Même si les économies de jetons représentent des défis et des risques, tels que la volatilité des prix et la réglementation des actifs numériques, il reste qu’elles ont un potentiel intéressant pour l’avenir, souligne Rama Sow. «C’est en soi une forme d’économie parallèle et nichée qui utilise des jetons numériques pour échanger des actifs. Ses avantages incluent la facilité de transfert d’actifs, la réduction des frais de transaction, l’automatisation des processus, la transparence et la traçabilité des transactions, ainsi que la possibilité de créer de nouveaux modèles d’affaires basés sur les jetons. Elle permet également l’engagement des utilisateurs et des communautés grâce à des incitations économiques et à la création de réseaux décentralisés. Il existe des plateformes où les utilisateurs peuvent acheter, vendre ou échanger des jetons. Ces plateformes facilitent la négociation des jetons et permettent aux utilisateur·rices d’accéder à différents marchés.» Alors… Quand devons-nous parler de tokénomie? «En fait, on peut parler de tokénomie à deux niveaux, répondent Zoé Niquel et son collègue. Soit au niveau d’une blockchain, soit au niveau d’une application (dApp). Comme la tokénomie sous-tend un projet, un objectif, lorsqu’elle s’applique à une dApp, elle comporte trois volets:

  1. Sa politique monétaire, c’est-à-dire la façon dont ces jetons sont créés, détruits et distribués à la communauté d’utilisateur·rices.

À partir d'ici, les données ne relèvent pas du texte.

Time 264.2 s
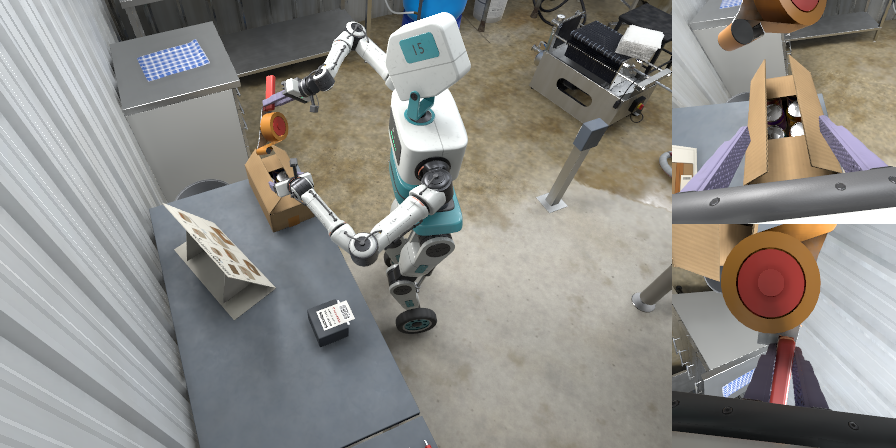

  2. L’utilité des jetons. Un jeton peut avoir une utilité différente selon le projet qu’il soutient.
  3. La gouvernance: c’est l’ensemble des règles qui définissent comment la communauté s’autorégule.

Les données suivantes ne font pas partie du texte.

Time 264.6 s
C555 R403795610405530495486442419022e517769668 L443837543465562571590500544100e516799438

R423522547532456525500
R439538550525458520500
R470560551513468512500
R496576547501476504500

Il faut comprendre que tous les secteurs peuvent être potentiellement disruptés par des acteurs proposant des services innovants, sous forme de dApp. Les acteurs traditionnels ont donc tout intérêt à s’intéresser à cette technologie, faute de quoi ils risquent d’être dépassés. C’est pour cela que Zenika recommande aux entreprises d’expérimenter le Web3, que ce soit à petite échelle ou en mode “laboratoire”. Pour une marque, il ne s’agit pas seulement de s’adapter à son environnement concurrentiel, mais bien de proposer des services innovants, d’aller chercher de nouvelles opportunités de croissance, de nouvelles clientèles, de créer de nouvelles expériences utilisateurs et de renforcer la relation avec sa communauté d’utilisateur·rices et de client·es. C’est aussi un moyen d’automatiser les processus en dématérialisant les objets métiers.» Et aux yeux de Sama Row, la tokénomie a de quoi d’intéressant pour les agences et les marques: «Les publicitaires peuvent créer des programmes de fidélité basés sur la chaîne de blocs en utilisant des jetons et en récompensant les clients avec des jetons échangeables contre des produits, des services ou des avantages exclusifs. Les jetons peuvent également être utilisés pour créer des expériences personnalisées et des récompenses pour l’implication des utilisateurs, et pour faciliter les transactions dans les écosystèmes numériques. En outre, la transparence et la traçabilité des transactions de la chaîne de blocs peuvent contribuer à lutter contre la fraude dans le secteur public et à renforcer la confiance des consommateur·rices.» Mais… par où commencer? La spécialiste de Cossette conseille aux entreprises de se référer au Gartner Hype Cycle afin d’identifier à quel stade elles aimeraient commencer à intégrer les technologies du Web3 tout en mesurant le risque associé à ceux-ci pour elles.